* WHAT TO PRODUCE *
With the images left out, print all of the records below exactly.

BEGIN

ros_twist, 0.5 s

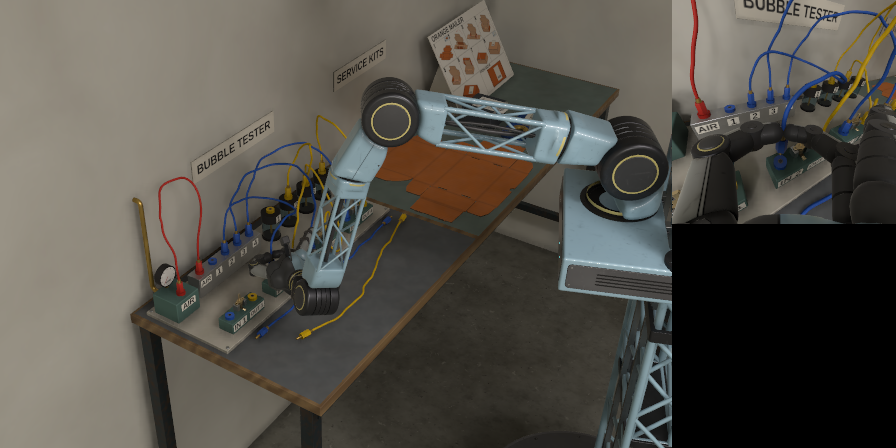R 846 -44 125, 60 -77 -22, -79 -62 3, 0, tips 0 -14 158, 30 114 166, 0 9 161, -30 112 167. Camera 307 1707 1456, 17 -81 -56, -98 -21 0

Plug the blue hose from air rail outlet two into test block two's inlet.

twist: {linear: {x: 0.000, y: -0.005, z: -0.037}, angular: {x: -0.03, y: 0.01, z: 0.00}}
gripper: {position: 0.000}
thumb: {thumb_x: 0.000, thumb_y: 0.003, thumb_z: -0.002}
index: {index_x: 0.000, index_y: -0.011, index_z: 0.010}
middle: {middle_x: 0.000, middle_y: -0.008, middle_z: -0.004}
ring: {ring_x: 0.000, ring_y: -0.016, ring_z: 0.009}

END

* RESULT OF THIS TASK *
ros_twist, 0.5 s

R 846 -44 125, 60 -77 -22, -79 -62 3, 0, tips 0 -14 158, 30 114 166, 0 9 161, -30 112 167. Camera 307 1707 1456, 17 -81 -56, -98 -21 0

Plug the blue hose from air rail outlet two into test block two's inlet.

twist: {linear: {x: 0.000, y: -0.005, z: -0.037}, angular: {x: -0.03, y: 0.01, z: 0.00}}
gripper: {position: 0.000}
thumb: {thumb_x: 0.000, thumb_y: 0.003, thumb_z: -0.002}
index: {index_x: 0.000, index_y: -0.011, index_z: 0.010}
middle: {middle_x: 0.000, middle_y: -0.008, middle_z: -0.004}
ring: {ring_x: 0.000, ring_y: -0.016, ring_z: 0.009}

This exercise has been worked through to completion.